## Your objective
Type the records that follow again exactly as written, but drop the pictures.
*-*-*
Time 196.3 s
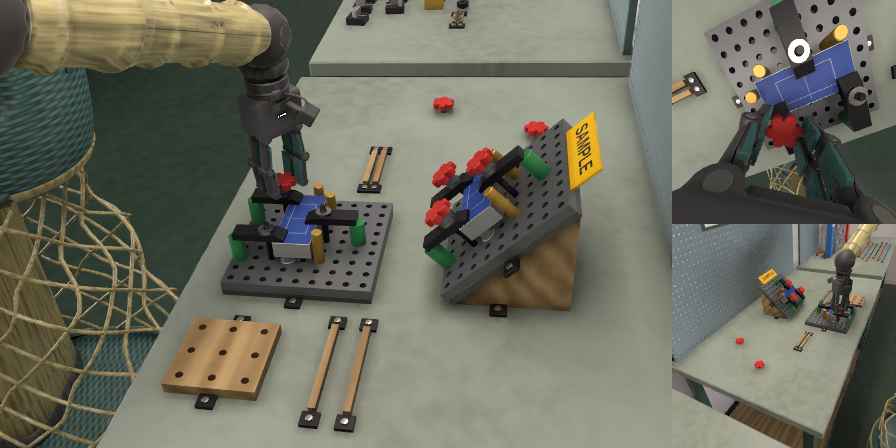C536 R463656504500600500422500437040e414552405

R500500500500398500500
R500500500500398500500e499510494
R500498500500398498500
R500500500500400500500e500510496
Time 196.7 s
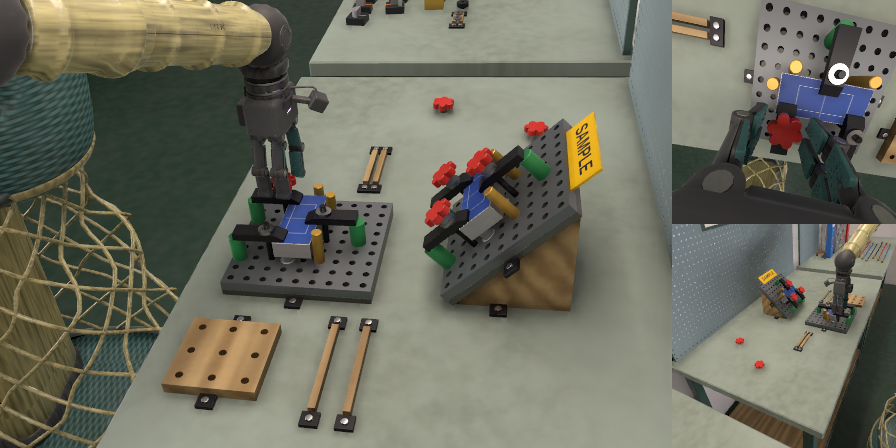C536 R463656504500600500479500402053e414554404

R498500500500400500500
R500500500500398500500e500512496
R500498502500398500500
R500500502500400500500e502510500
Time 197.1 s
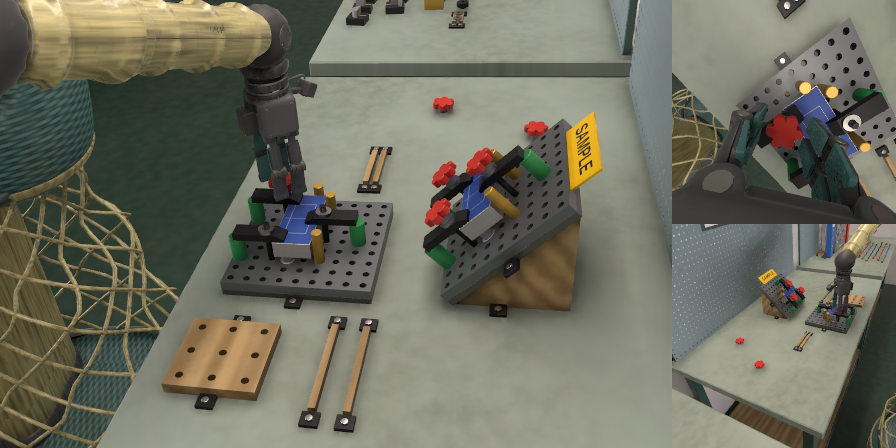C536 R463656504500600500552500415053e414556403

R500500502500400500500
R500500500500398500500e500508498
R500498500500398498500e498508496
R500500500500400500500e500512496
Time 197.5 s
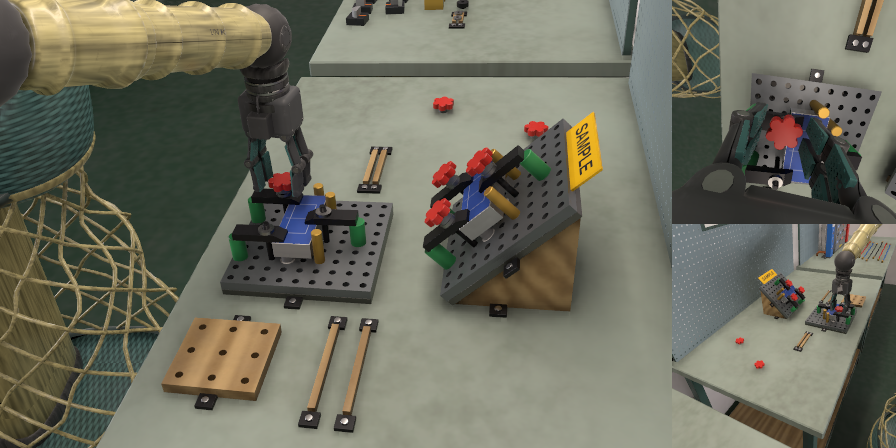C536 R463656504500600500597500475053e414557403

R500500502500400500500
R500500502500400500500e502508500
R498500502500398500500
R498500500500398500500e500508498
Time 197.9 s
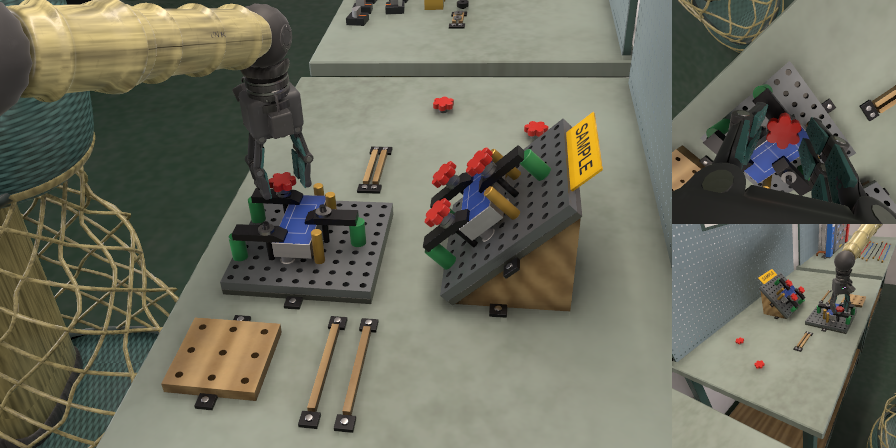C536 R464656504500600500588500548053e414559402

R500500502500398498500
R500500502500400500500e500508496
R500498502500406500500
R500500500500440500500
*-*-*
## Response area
Time 196.3 s
C536 R463656504500600500422500437040e414552405

R500500500500398500500
R500500500500398500500e499510494
R500498500500398498500
R500500500500400500500e500510496
Time 196.7 s
C536 R463656504500600500479500402053e414554404

R498500500500400500500
R500500500500398500500e500512496
R500498502500398500500
R500500502500400500500e502510500
Time 197.1 s
C536 R463656504500600500552500415053e414556403

R500500502500400500500
R500500500500398500500e500508498
R500498500500398498500e498508496
R500500500500400500500e500512496
Time 197.5 s
C536 R463656504500600500597500475053e414557403

R500500502500400500500
R500500502500400500500e502508500
R498500502500398500500
R498500500500398500500e500508498
Time 197.9 s
C536 R464656504500600500588500548053e414559402

R500500502500398498500
R500500502500400500500e500508496
R500498502500406500500
R500500500500440500500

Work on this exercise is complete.